You know, the bare necessities.
In 1984 when cellphones were first mass marketed, did anybody, Kodak included, think that there’d come a day when a phone had to double as a camera? Yet, increasingly our devices are being required to multi-task because those mono-functional days have gone the way of wine and roses. What will be the last frontier? When, I sometimes ask myself, will enough be enough?
No time soon, apparently. Change is a freight train from which you simply have to get out of the way or risk being mowed down. This makes me very anxious, I’ll admit. And it’s reflected in this recurring nightmare from which I usually wake drenched in cold sweat. This is the scenario:
I go to the ladies’ counter in a fine department store and encounter the snooty shop girl, who’s one of those who’re scornful of any full-figured gal whose BMI seems to have eaten her IQ for lunch… and dinner.
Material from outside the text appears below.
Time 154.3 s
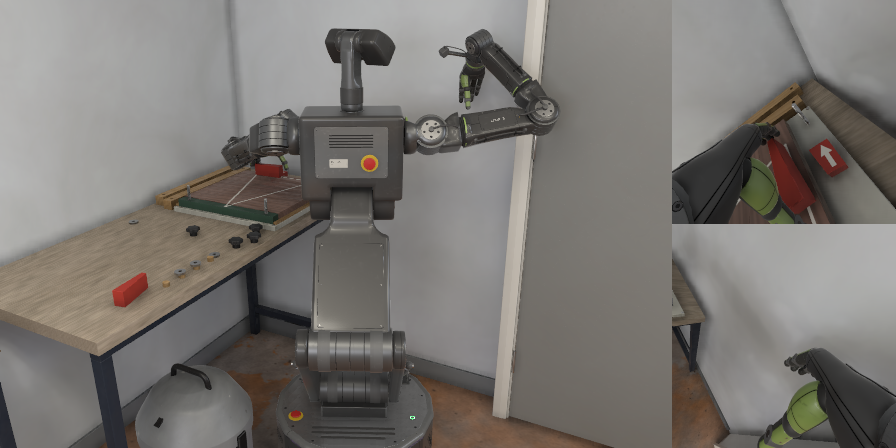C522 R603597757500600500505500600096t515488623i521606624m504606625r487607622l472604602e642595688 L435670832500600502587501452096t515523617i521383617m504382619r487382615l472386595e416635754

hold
Me (wearing my best RBF): I’d like to see your nicest bras, please.
Her (wearing her best RBF, and sighing): What, um, size are you?
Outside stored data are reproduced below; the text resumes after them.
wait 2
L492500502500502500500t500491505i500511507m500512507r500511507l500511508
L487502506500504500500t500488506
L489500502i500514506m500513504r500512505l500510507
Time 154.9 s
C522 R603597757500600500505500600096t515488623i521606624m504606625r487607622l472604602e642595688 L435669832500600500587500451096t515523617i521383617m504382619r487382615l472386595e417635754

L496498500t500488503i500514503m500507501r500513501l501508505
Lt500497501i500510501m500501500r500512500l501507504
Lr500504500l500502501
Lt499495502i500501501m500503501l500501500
Me: Ahem, just point me in the general direction, will you.
Her: OK, ma’am. (Ma’am? When the hell did I become a ma’am? But OK, whatevs.) Will that be smart brassieres that come equipped with Google Maps and can tell time and whether or not you’re ovulating?
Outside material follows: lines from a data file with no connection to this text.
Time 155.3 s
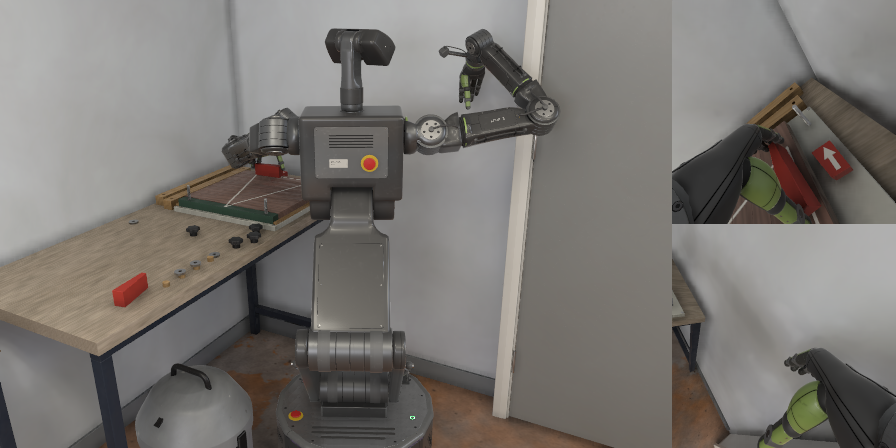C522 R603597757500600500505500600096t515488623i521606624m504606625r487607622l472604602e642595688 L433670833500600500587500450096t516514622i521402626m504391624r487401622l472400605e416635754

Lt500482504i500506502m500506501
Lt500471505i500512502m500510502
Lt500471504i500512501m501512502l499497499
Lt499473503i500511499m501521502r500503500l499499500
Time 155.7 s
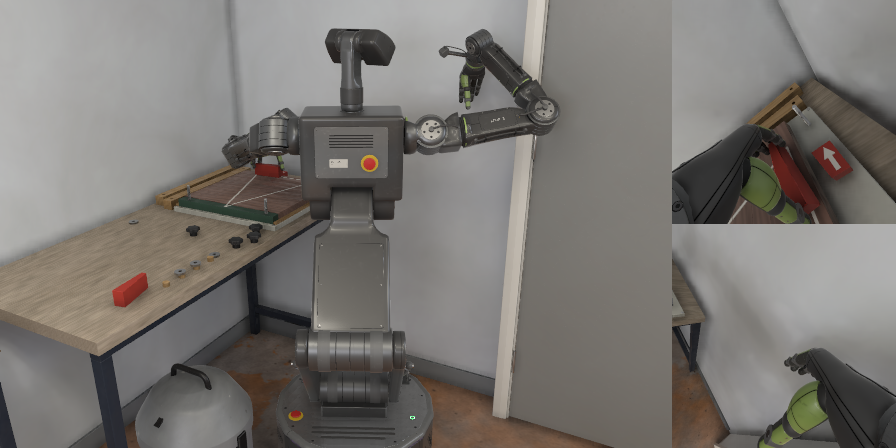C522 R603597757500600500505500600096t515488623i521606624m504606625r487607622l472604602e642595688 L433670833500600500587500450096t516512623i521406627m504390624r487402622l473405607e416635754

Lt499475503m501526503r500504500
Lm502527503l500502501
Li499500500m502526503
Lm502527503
Lord, first it was Dolly the sheep. Then that freaky Star Trek hologram business at Obama’s first inauguration. I don’t know about you, but smart brassieres are where I draw the line. It’s all entirely too much. And yet, isn’t it possible that this is where we’re headed?
Still, I’ll concede it’s not all bad. I remember scoffing at the concept of reading devices in the past. Oh, I would never buy one, I sniffed. Today, however, nothing fills me with as much perverse joy as the knowledge that I can read my tons of books and watch tons of TV — my two favourite pastimes — on a single machine that I can toss in a bag and take anywhere. I’ve come to sincerely believe that, despite my bellyaching sometimes, I’m part of civilisation’s finest hour.
That’s progress for you, I guess.
Now, about those laudable ideologies…
When the Founding Fathers penned that numinous document called the Declaration of Independence that stated, in part, “We hold these truths to be self-evident, that all men are created equally,” by history’s account, the detritus hit the fan and western civilisation was thrown on its ear and onto the horns of a psychological dilemma. Slavery, up until then, remember, was an establishment believed to be divinely sanctioned by God and the Church itself; it was practically Apocrypha. But here’s an upshot: all these years later, a sovereign nation called Jamaica exists, demonstrating to the world, as recently as last month at the World Championships, that we’re among the best in the world.
So recent newsmaker Kentucky county clerk Kim Davis’s defiance in denying same-sex couples marriage licences, even despite the recent ruling of the Supreme Court, is really a tempest in a teacup. In the same way that America, more than half-a-century after Martin Luther King’s now-famous “I Have a Dream” speech, has a black president, people of different sexual identities will have their day. This is no longer the dawning of the Age of Aquarius; we’re living in the time of “I am Cait”.
Embracing change is simply a mindset. It requires one to relinquish the control one has on the order one has established for one’s life, on one’s world. Having installed Windows 10, it was disorienting to wake up the following morning unable to make sense of the world I’d known up until the day before; in other words, the old operating system I knew in my sleep. Would my refusing to let go of Windows 8 change anything? Abso-firetrucking-lutely not. Sometime soon, I’ll be obliged to buy a new computer when my current one becomes obsolete, and it will be retrofitted with Windows 10. Such is the nature of progress. It’s the currency that keeps this old world moving toward becoming the entity it must eventually be.
For true progress to be effected, constant changes to our operating systems — literally and figuratively — need to be made. Change is messy, it’s disorienting; nobody likes it because it challenges our need for comforting chimeras.
But, make no mistake, with or without us, it will occur.